I read an article this morning that posed this very question, and it will be interesting to see how this will play out in Hollywood. An industry already under scrutiny and pressure over pay-disparity of its female actresses as compared to males, due in part to the post-Sony leak of Jennifer Lawrence’s lower profit participation (as compared to co-star Bradley Cooper; 7% vs. 9%, respectively), followed by Patricia Arquette’s Academy Award acceptance speech bringing attention to 35 million people, which then prompted an inundation of media speculation by morning as to why. Some say this law was a reaction to that pressure.
The law is interesting for 2 reasons: 1) it applies to “similar” jobs, not “same.” 2) it shifts the burden on employers, to justify why there is a disparity, if there is one. In an industry in which pays are already presumably guided by box office numbers and demand (and projections based on same), it will be interesting to see how things shift, and whether this will in turn change how calculations are done. In the film world, these calculations determine pre-sales, commitments that determine, in part, how much financing a project will get. A commitment from a foreign territory (for example) to buy your project at X pre-negotiated amount, before it’s even made, is taken to the bank and used as collateral for a loan. A risky move already on the part of distributors, sales agents are faced with the difficult and creative job of providing projections based on what talent, director, etc. is attached, and what those names typically bring in at the box office. Oh, how these numbers will change as pays are “equalized.” I have to ask if this will lower pay for everyone. Doubtful at the A-list level, but what about the low budget and modified low budget world many of my clients (and a significantly growing fraction of the film world) live in?

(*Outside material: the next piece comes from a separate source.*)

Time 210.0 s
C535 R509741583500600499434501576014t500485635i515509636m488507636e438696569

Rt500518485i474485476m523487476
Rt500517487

And while I sympathize, from my perspective, my client is just a cog in the wheel–meaning I can’t take all that into consideration when negotiating the best deal for my client. And what impact is that having?
The problem here is that there is no guidance yet. And guidance comes from judges deciding cases and interpreting what the law means in different factual scenarios. My hope is that this law will lead to actual change, as opposed to a slew of litigation….which sadly enough, is the only way we will get some clarity on how the law will be applied. You can bet on seeing some high profile cases pop up soon.

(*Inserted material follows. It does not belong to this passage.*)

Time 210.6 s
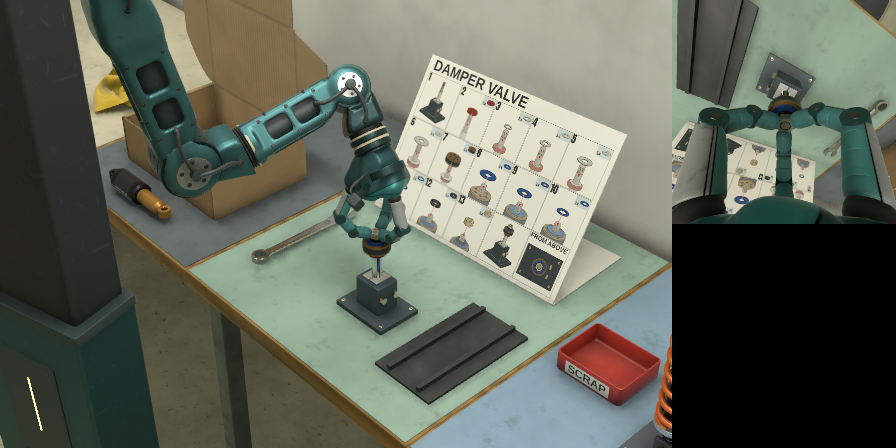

The other very interesting question that hasn’t been answered yet is what this means for the concept of the “loan-out.” Legally, the actor/producer/director/writer’s loan-out company is contracted by the studio, producer, etc. and it’s actually the loan-out that “hires” the talent, director, writer, etc (going to refer to them all as “talent” from here on out). So technically, the talent etc. is an employee of the loan-out, not the studio or producer. Hollywood runs on the concept of independent contractors. And the loan-out –a company set up for the sole purpose of minimizing legal exposure for talent etc.–could end up being a double-edged sword. Can an actor/producer/writer/director with a loan-out bring a claim against a studio or production company when they are technically employees of their own loan out? The independent contractor vs. employee has already been heavily litigated (there is a slew of case law to turn to, and the IRS even has its own 20 point checklist http://www.irs.gov/Businesses/Small-Businesses-&-Self-Employed/Independent-Contractor-Self-Employed-or-Employee), but we can bet on seeing this issue come up in future cases.
Anyway, just some thought for the curious mind. I’d love to hear what you all think. Thank you @latimes for getting my wheels turning this morning. http://www.latimes.com/entertainment/envelope/cotown/la-et-ct-hollywood-fair-pay-20151008-story.html
(As a note, I haven’t addressed the important role of crew and “other” talent here, no doubt also subject to this disparity and deserving of notice.)